= Nicodemus ben Gurion =

Figure in the Talmud and the New Testament

Nicodemus ben Gurion (נַקְדִּימוֹן בֶּן־גּוּרְיוֹן), also called Buni (בּוּנִי) was a wealthy Jewish man who lived in Jerusalem in the 1st century AD. He is believed by some scholars to be the Nicodemus mentioned in the Gospel of John. Elsewhere he is discussed in Josephus' history, The Jewish War, and later, rabbinic works: Lamentations Rabbah, Ecclesiastes Rabbah, the Babylonian Talmud, and Avot of Rabbi Natan.

==Name==
Ben Gurion means "son of Gurion", the Hebrew patronymic, his personal name was apparently either Buni or Bunai.
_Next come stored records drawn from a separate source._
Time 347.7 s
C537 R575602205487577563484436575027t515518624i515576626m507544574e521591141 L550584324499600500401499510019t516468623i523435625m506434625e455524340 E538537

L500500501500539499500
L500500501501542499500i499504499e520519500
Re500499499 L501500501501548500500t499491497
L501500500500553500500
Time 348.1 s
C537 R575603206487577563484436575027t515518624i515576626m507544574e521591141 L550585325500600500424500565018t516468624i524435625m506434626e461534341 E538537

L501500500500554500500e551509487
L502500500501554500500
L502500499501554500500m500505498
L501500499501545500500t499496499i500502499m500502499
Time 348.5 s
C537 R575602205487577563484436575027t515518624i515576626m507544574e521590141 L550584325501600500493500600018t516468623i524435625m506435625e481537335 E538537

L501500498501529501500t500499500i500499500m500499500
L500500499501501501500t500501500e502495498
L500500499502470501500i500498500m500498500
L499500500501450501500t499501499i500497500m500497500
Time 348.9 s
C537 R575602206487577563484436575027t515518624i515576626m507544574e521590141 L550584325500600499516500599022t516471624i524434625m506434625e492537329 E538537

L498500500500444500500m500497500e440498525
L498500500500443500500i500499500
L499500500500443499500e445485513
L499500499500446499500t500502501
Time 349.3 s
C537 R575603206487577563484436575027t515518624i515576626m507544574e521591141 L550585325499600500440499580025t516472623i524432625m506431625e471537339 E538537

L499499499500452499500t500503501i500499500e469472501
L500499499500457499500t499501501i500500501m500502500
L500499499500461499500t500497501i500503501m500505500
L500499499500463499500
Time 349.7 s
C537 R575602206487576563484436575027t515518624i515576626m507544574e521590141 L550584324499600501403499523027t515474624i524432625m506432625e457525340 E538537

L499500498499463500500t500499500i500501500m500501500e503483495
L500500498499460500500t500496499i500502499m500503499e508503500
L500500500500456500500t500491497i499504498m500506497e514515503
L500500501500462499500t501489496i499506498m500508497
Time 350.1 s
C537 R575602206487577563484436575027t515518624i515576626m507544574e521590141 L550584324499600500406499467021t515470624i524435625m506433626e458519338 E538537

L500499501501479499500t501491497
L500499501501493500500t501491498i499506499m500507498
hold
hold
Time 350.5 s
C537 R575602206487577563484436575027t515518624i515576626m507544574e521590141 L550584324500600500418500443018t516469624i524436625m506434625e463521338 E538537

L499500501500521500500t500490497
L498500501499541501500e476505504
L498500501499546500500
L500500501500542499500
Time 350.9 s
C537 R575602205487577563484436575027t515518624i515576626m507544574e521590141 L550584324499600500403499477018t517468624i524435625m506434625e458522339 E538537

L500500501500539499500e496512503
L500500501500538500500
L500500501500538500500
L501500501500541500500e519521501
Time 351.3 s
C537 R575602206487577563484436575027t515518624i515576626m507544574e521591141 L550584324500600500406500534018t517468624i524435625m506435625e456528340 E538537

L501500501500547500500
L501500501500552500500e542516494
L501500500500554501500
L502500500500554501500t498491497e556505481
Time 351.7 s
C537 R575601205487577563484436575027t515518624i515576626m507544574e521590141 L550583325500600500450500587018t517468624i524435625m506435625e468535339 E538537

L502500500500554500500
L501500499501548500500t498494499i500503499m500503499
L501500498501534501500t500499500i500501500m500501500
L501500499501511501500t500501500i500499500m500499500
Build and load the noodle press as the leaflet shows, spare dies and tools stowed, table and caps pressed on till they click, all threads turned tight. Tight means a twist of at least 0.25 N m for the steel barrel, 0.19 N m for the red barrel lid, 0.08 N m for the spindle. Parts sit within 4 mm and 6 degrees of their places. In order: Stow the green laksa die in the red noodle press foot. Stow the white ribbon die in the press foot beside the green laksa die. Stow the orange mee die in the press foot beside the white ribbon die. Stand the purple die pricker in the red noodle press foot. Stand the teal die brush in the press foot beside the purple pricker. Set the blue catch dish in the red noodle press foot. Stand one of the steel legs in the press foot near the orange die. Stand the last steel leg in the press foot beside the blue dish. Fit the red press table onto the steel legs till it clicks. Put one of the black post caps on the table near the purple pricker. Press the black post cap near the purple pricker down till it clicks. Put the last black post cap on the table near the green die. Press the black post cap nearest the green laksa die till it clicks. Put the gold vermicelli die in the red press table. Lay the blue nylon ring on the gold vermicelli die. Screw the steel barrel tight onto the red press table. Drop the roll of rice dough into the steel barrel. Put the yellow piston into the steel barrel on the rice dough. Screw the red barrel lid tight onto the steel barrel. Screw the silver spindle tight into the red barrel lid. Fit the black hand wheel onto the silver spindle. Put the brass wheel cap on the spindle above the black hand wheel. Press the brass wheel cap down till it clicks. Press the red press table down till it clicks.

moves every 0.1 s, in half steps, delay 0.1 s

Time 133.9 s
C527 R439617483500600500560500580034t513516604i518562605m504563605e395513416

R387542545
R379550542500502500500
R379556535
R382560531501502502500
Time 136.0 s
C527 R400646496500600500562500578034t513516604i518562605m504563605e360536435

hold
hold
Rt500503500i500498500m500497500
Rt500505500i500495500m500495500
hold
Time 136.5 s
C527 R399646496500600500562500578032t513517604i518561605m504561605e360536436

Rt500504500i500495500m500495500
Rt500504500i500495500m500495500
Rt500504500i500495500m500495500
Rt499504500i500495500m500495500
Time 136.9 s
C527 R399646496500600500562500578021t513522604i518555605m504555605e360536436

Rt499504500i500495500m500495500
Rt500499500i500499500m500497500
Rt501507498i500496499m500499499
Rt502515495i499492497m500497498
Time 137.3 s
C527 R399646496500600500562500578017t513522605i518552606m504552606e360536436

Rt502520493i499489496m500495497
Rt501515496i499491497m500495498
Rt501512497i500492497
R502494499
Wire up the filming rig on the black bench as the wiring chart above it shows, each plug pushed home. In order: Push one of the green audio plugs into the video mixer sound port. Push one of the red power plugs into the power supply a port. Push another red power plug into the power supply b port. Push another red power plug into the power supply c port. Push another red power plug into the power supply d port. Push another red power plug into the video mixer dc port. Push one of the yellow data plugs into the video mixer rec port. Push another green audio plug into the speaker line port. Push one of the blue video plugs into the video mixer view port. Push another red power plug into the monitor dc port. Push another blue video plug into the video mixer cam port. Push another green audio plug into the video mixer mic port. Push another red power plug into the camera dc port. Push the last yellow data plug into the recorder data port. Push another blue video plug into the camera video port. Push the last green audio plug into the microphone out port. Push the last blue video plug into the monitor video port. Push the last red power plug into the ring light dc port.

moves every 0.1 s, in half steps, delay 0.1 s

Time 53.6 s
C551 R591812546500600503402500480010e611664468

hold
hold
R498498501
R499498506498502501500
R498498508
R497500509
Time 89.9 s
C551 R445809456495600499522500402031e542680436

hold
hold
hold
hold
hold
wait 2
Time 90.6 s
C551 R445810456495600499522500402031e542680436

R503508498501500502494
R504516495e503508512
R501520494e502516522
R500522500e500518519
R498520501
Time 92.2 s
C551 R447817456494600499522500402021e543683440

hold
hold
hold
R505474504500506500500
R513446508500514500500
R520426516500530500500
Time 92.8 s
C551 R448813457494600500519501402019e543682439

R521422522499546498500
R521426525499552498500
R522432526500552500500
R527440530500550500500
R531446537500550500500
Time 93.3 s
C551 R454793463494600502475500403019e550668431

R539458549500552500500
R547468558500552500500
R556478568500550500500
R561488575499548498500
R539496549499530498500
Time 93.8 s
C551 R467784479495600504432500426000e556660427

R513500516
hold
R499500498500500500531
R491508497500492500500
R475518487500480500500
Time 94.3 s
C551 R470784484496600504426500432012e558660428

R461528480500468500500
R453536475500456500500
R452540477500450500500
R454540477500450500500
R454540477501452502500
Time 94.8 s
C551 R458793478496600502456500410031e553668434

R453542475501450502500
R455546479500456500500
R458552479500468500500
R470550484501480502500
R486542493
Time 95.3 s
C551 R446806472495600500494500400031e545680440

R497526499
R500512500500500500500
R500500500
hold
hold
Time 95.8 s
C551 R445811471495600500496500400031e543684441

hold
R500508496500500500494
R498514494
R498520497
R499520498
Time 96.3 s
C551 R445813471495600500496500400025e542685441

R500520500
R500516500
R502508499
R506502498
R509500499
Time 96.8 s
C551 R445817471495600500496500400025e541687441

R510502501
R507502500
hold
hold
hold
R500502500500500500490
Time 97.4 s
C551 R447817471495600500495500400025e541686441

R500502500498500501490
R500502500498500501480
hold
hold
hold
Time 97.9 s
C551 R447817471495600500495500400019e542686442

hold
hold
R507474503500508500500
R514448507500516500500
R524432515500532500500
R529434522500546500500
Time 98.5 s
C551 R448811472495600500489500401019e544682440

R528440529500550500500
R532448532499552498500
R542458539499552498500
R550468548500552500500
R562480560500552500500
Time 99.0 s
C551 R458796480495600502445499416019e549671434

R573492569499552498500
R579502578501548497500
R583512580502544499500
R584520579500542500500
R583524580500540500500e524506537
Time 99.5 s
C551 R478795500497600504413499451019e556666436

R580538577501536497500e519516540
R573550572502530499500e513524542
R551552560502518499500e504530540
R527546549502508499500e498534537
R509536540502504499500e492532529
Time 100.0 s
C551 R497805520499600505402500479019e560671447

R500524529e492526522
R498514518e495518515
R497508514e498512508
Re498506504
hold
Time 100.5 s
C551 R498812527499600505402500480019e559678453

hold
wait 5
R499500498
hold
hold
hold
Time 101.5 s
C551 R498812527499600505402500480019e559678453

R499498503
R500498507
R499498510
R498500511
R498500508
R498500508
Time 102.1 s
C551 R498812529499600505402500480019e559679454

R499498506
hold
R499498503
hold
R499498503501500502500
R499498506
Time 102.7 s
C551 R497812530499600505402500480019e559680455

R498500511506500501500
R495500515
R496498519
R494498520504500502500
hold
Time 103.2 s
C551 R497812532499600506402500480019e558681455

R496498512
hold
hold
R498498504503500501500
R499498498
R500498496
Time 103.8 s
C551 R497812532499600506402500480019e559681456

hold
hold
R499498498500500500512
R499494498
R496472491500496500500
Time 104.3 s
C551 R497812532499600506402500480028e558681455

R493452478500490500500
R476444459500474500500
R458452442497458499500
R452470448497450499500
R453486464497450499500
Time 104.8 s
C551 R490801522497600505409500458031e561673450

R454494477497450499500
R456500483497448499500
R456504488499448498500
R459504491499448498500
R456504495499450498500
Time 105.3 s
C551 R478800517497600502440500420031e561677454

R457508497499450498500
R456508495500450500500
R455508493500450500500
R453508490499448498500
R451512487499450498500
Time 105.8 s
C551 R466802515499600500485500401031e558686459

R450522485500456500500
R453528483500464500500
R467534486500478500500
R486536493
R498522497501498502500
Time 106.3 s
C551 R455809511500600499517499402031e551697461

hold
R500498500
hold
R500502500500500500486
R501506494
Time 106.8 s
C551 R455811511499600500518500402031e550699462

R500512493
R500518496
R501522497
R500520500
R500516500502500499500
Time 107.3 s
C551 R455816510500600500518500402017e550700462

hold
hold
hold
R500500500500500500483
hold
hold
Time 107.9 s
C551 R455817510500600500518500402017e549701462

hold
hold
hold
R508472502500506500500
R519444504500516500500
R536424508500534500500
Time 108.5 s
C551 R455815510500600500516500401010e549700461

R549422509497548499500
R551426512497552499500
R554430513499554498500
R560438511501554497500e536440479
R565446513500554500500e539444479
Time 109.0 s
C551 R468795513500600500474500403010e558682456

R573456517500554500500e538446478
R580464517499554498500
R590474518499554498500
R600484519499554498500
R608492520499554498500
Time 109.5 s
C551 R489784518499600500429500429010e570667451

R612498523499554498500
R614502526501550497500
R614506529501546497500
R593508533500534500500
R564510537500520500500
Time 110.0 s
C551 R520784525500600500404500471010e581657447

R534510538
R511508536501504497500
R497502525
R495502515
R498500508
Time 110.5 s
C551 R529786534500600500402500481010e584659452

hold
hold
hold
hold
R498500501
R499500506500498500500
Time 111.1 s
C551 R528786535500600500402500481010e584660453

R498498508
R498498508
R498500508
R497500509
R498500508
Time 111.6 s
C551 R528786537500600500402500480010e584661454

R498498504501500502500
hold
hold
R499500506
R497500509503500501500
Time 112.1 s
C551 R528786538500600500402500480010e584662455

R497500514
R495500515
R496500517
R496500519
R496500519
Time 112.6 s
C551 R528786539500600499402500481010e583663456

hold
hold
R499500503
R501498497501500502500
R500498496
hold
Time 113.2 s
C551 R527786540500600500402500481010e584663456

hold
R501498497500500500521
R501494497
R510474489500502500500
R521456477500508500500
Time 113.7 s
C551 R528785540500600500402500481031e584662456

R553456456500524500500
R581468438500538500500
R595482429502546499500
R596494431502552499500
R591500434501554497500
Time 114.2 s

He acquired the nickname Nicodemus, meaning "victory of the people" (from νίκη and δῆμος), or alternate Semitic etymology Naqdimon, signifying "to break through" (from קדר or נקד) because of a miraculous answer to a prayer he made ("the sun broke through for him"). or by some editions and later rabbis, came before or stood (קדם), in relation to the sun, And since it's closer to the name and appears in relation to the miracle directly after the previous explanation, and in another passage relating to this miracle, this is the one used the most. Some argue the name Nicodemus in the Bible to be a Hellenization of the Hebrew and Aramaic name Naqdimon, while others consider the latter to be of a folk etymology.

==Biography==
Nicodemus appears to have been a wealthy and respected figure, known for his holiness and generosity. He was an opponent of the Zealots and of the Jewish rebellion against the Roman Empire. When Vespasian became emperor, Nicodemus sought peace with the emperor's son Titus, who was conducting the war. He agitated against the prosecution of the war by the Zealots. In retaliation, they destroyed the stores of provisions that he and his friends had accumulated for the use of pilgrims.